«Вполне естественно, что в самой большой в истории коалиционной войне солдаты и государственные деятели имеют разные взгляды как на цели войны, так и на способы их достижения. Это старое и знакомое явление, которое меня совершенно не удивляет. Ваше право и обязанность – высказывать свои взгляды. Но государственный деятель также обязан излагать мне свой подход к проблеме… Я показал ваше письмо канцлеру и прилагаю меморандум с изложением его взглядов. Лично я с ними согласен и не сомневаюсь: вы и генерал Людендорф почувствуете, что эти взгляды положат конец вашим колебаниям и позволят вам целиком посвятить себя ведению военных действий… Могу обещать, мой дорогой фельдмаршал, вы всегда найдете во мне готового слушателя, и последнее, что мне необходимо, – остаться без ваших ценных советов».
На какое-то время полубогам (так в народе называли генералов) пришлось уступить, но сделали они это с большой неохотой.

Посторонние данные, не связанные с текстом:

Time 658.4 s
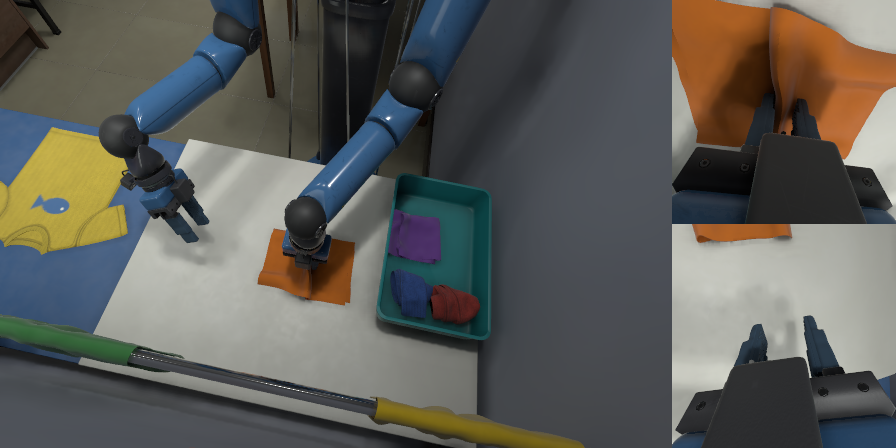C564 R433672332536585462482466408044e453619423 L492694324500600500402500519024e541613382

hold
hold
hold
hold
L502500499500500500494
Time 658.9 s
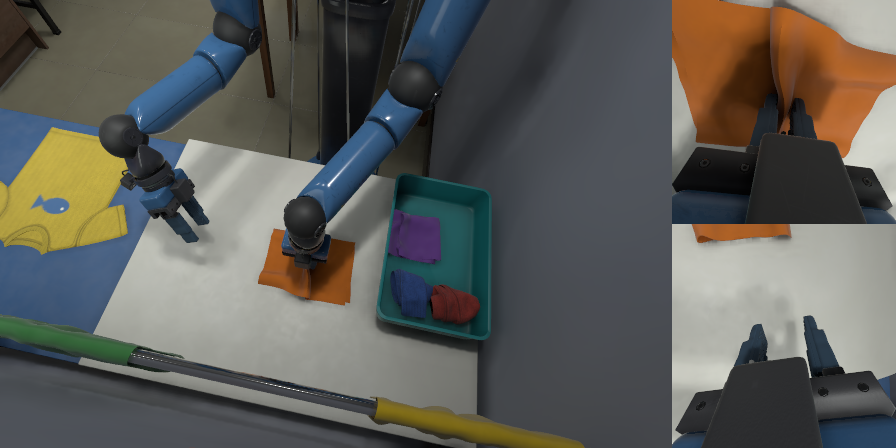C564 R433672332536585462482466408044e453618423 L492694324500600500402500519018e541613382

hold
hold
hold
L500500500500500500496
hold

Не добившись увольнения Кюльмана, они принялись настаивать на увольнении преданного кайзеру Валентини, которого объявили ответственным за сдвиг правительства влево. Разъяренный Вильгельм захлопнул дверь перед лицом Гинденбурга, заявив: «Я не нуждаюсь в ваших отеческих советах». А Людендорфа он назвал преступником, которому больше никогда не подаст руки. Но Валентини выразил готовность принести себя в жертву, чтобы облегчить положение своего хозяина. Его сменил фон Берг, реакционер до мозга костей, влияние которого в последующие месяцы было практически целиком неблагоприятным. По его подсказке заметки Вильгельма на полях стали состоять исключительно из «непрерывного бряцания оружием, презрения к дипломатам и антисемитизма». Как заметил наблюдатель, Германия достигла момента, когда члены личной свиты кайзера диктовали ему столько же, сколько министры правительства.

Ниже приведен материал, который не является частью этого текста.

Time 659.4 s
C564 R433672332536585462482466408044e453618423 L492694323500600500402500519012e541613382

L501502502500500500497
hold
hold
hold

Позже, во время брест-литовских переговоров, Вильгельм, опасаясь большевистской угрозы своей жизни и пойдя навстречу эстонским землевладельцам, велел Кюльману дать русским двадцать четыре часа на полный отказ от любых претензий на балтийские провинции. Но когда Кюльман тактично запротестовал, Вильгельм не стал настаивать. А когда Троцкий сформулировал свой знаменитый парадокс – «ни мира ни войны», – кайзер принял сторону Верховного командования и военные действия были возобновлены. Кюльман сказал, что не мог игнорировать взгляды Верховного командования на такой вопрос, иначе ему пришлось бы взять на себя личную ответственность за исход войны. Но это вовсе не оправдывает энтузиазм, с которым эти взгляды были приняты. Он назвал Брест-Литовский мир «одной из величайших побед в истории, важность которой будет оценена только нашими внуками». Хотя он почти одновременно возложил вину за кровь, проливаемую на востоке, на «небрежность наших переговоров в Брест-Литовске».

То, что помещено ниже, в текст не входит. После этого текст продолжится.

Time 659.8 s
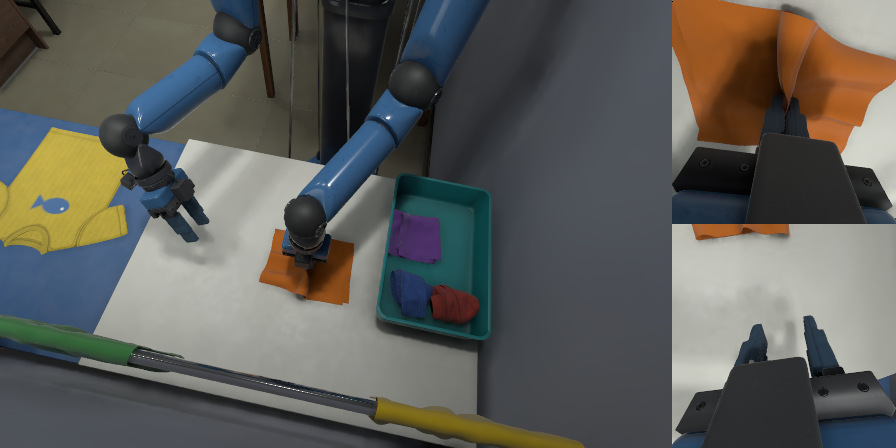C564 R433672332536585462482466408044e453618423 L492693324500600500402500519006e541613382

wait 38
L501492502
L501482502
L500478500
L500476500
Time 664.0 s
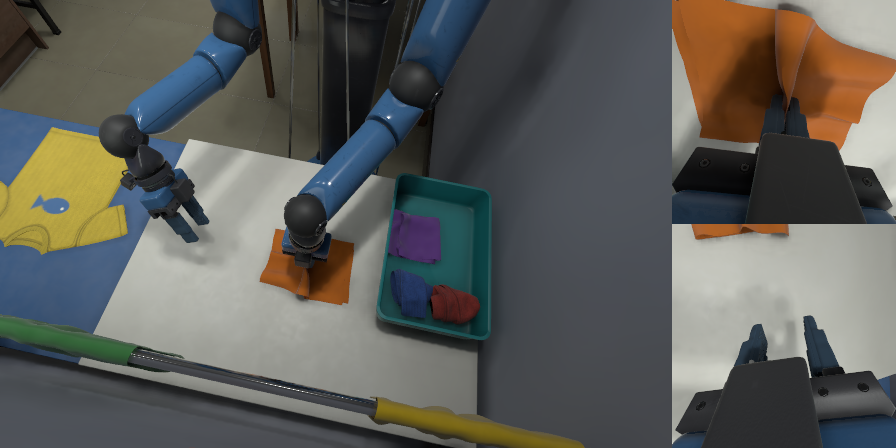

Верховное командование было поставлено в тупик новым видом соперничества, и на его долю выпала судьба, описанная в псалме 105: 15: «И он исполнил прошение их, но послал язву на душу их». Хотя была занята вся Украина, имело место вторжение в Финляндию, Севастополь и Баку, немцы получили только 42 000 вагонов зерна, и процессом его вывоза было занято около миллиона человек. Открытость дипломатии большевиков и финальный отказ спорить относительно германских условий, прежде чем их принять, оставили всех в убеждении, что мир принесен на острие штыка. Тактика Троцкого заставила Кюльмана обнаружить, что термин «без аннексий» трактовался как признание «содействия» самоопределению. Большевистские принципы, которые немцы с таким презрением отвергали, на самом деле принесли им более благоприятный мир, чем тот, подчинение которому они считали неизбежным. Но их шанс получить мир увеличился бы, если бы они были готовы рассмотреть компромисс. Пока они были настроены на победу, им надо было не только вести завоевания на западе, но также прорвать блокаду, а это они могли сделать, только имея снабжение из России. Они должны были рисковать ради высоких ставок, потому что их политические требования не были бы выполнены, окажись ставки низкими.